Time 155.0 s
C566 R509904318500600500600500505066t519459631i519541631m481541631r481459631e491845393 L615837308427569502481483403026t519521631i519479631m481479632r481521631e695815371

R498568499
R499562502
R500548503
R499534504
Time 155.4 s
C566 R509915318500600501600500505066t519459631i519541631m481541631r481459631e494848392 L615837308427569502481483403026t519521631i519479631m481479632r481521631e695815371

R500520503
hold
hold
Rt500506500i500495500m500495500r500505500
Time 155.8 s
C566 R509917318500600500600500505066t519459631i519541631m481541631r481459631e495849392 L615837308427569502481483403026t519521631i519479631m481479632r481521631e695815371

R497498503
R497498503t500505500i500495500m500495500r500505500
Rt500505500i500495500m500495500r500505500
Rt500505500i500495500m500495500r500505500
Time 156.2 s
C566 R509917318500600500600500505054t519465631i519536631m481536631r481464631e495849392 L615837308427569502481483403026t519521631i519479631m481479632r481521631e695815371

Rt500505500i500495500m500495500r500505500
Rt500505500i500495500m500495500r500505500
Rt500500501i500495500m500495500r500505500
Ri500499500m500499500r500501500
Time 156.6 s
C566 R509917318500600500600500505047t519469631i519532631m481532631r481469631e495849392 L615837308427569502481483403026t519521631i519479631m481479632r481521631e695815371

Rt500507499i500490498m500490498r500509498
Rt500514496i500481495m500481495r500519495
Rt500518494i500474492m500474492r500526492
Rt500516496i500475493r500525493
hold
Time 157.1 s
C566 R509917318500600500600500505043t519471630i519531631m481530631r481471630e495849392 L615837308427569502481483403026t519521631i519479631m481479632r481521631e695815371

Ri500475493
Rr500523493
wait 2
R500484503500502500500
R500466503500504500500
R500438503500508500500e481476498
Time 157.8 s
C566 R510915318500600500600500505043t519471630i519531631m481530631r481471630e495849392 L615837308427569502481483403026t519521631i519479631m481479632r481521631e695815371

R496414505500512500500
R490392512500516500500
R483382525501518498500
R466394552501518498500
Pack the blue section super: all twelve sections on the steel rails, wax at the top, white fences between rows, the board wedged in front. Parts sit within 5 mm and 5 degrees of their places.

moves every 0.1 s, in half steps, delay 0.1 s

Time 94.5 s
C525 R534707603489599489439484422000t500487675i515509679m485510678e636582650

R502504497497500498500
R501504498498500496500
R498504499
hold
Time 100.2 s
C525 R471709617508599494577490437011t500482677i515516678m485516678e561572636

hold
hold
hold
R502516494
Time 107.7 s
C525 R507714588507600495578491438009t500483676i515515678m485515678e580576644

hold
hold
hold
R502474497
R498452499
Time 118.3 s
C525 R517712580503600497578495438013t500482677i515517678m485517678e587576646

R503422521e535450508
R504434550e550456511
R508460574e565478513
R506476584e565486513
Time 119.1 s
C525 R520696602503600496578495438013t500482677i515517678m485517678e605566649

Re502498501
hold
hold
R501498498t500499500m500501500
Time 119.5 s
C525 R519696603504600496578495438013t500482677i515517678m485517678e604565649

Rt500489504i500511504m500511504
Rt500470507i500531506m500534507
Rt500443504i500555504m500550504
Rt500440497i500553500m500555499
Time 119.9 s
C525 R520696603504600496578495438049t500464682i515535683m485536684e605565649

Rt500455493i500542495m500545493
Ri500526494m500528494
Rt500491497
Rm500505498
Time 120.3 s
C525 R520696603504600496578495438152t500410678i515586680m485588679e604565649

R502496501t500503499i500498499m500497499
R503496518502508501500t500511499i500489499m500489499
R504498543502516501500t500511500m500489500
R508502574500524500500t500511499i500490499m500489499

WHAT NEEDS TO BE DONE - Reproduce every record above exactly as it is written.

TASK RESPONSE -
Time 155.0 s
C566 R509904318500600500600500505066t519459631i519541631m481541631r481459631e491845393 L615837308427569502481483403026t519521631i519479631m481479632r481521631e695815371

R498568499
R499562502
R500548503
R499534504
Time 155.4 s
C566 R509915318500600501600500505066t519459631i519541631m481541631r481459631e494848392 L615837308427569502481483403026t519521631i519479631m481479632r481521631e695815371

R500520503
hold
hold
Rt500506500i500495500m500495500r500505500
Time 155.8 s
C566 R509917318500600500600500505066t519459631i519541631m481541631r481459631e495849392 L615837308427569502481483403026t519521631i519479631m481479632r481521631e695815371

R497498503
R497498503t500505500i500495500m500495500r500505500
Rt500505500i500495500m500495500r500505500
Rt500505500i500495500m500495500r500505500
Time 156.2 s
C566 R509917318500600500600500505054t519465631i519536631m481536631r481464631e495849392 L615837308427569502481483403026t519521631i519479631m481479632r481521631e695815371

Rt500505500i500495500m500495500r500505500
Rt500505500i500495500m500495500r500505500
Rt500500501i500495500m500495500r500505500
Ri500499500m500499500r500501500
Time 156.6 s
C566 R509917318500600500600500505047t519469631i519532631m481532631r481469631e495849392 L615837308427569502481483403026t519521631i519479631m481479632r481521631e695815371

Rt500507499i500490498m500490498r500509498
Rt500514496i500481495m500481495r500519495
Rt500518494i500474492m500474492r500526492
Rt500516496i500475493r500525493
hold
Time 157.1 s
C566 R509917318500600500600500505043t519471630i519531631m481530631r481471630e495849392 L615837308427569502481483403026t519521631i519479631m481479632r481521631e695815371

Ri500475493
Rr500523493
wait 2
R500484503500502500500
R500466503500504500500
R500438503500508500500e481476498
Time 157.8 s
C566 R510915318500600500600500505043t519471630i519531631m481530631r481471630e495849392 L615837308427569502481483403026t519521631i519479631m481479632r481521631e695815371

R496414505500512500500
R490392512500516500500
R483382525501518498500
R466394552501518498500
Pack the blue section super: all twelve sections on the steel rails, wax at the top, white fences between rows, the board wedged in front. Parts sit within 5 mm and 5 degrees of their places.

moves every 0.1 s, in half steps, delay 0.1 s

Time 94.5 s
C525 R534707603489599489439484422000t500487675i515509679m485510678e636582650

R502504497497500498500
R501504498498500496500
R498504499
hold
Time 100.2 s
C525 R471709617508599494577490437011t500482677i515516678m485516678e561572636

hold
hold
hold
R502516494
Time 107.7 s
C525 R507714588507600495578491438009t500483676i515515678m485515678e580576644

hold
hold
hold
R502474497
R498452499
Time 118.3 s
C525 R517712580503600497578495438013t500482677i515517678m485517678e587576646

R503422521e535450508
R504434550e550456511
R508460574e565478513
R506476584e565486513
Time 119.1 s
C525 R520696602503600496578495438013t500482677i515517678m485517678e605566649

Re502498501
hold
hold
R501498498t500499500m500501500
Time 119.5 s
C525 R519696603504600496578495438013t500482677i515517678m485517678e604565649

Rt500489504i500511504m500511504
Rt500470507i500531506m500534507
Rt500443504i500555504m500550504
Rt500440497i500553500m500555499
Time 119.9 s
C525 R520696603504600496578495438049t500464682i515535683m485536684e605565649

Rt500455493i500542495m500545493
Ri500526494m500528494
Rt500491497
Rm500505498
Time 120.3 s
C525 R520696603504600496578495438152t500410678i515586680m485588679e604565649

R502496501t500503499i500498499m500497499
R503496518502508501500t500511499i500489499m500489499
R504498543502516501500t500511500m500489500
R508502574500524500500t500511499i500490499m500489499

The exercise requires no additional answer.